---
title: SQL database instances should only use private IP addresses
description: Datadog, the leading service for cloud-scale monitoring.
breadcrumbs: >-
  Docs > Datadog Security > OOTB Rules > SQL database instances should only use
  private IP addresses
---

# SQL database instances should only use private IP addresses
 
## Description{% #description %}

Datadog recommends configuring the second generation SQL instance to use private IPs instead of public IPs.

## Rationale{% #rationale %}

To lower the organization's attack surface, ensure your Cloud SQL databases does not have public IPs. Private IPs provide improved network security and lower latency for your application.

## Impact{% #impact %}

Removing the public IP address on SQL instances may break applications that relied on it for database connectivity.

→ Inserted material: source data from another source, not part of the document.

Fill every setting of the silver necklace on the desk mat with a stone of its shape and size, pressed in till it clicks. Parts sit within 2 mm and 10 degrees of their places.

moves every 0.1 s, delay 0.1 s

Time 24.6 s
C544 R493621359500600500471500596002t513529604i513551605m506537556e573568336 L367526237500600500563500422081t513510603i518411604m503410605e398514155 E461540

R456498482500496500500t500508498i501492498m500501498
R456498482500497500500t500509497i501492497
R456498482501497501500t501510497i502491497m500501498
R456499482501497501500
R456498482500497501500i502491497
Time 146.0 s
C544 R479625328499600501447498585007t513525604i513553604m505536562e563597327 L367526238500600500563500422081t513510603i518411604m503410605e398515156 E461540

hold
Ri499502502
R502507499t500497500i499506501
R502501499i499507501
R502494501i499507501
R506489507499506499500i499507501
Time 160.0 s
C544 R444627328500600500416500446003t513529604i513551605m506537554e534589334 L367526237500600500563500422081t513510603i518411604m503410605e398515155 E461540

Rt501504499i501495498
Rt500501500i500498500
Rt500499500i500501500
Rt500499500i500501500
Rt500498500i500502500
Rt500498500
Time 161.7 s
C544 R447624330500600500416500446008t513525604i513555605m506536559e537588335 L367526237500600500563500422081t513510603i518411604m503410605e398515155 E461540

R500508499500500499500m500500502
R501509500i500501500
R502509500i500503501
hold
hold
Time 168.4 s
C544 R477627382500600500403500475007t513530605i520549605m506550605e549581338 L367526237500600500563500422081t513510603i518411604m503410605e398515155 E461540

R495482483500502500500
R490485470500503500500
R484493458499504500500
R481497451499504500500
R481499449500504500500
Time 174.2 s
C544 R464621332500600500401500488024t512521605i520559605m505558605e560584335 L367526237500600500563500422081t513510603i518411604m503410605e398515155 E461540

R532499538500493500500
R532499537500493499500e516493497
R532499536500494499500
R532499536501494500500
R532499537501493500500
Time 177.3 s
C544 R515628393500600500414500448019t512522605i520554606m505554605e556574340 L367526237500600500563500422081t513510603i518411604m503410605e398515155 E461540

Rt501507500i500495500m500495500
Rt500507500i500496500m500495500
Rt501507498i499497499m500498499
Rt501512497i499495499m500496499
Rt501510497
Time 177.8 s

## Remediation{% #remediation %}

### From the console{% #from-the-console %}

1. Go to the Cloud SQL Instances page in the Google Cloud Console: [https://console.cloud.google.com/sql/instances](https://console.cloud.google.com/sql/instances)
1. Click the instance name to open its Instance details page.
1. Select the `Connections` tab.
1. Deselect the `Public IP` checkbox.
1. Click `Save` to update the instance.

### From the command line{% #from-the-command-line %}

1. For every instance, remove the public IP and assign a private IP instead:

   ```
   gcloud sql instances patch <INSTANCE_NAME> --network=<VPC_NETWORK_NAME> --no-assign-ip
   ```

1. Confirm the changes using the following command:

   ```
   gcloud sql instances describe <INSTANCE_NAME>
   ```

## Prevention{% #prevention %}

To prevent new SQL instances from getting configured with public IP addresses, set up a `Restrict Public IP access on Cloud SQL instances` Organization policy at:

[https://console.cloud.google.com/iam-admin/orgpolicies/sql-restrictPublicIp](https://console.cloud.google.com/iam-admin/orgpolicies/sql-restrictPublicIp)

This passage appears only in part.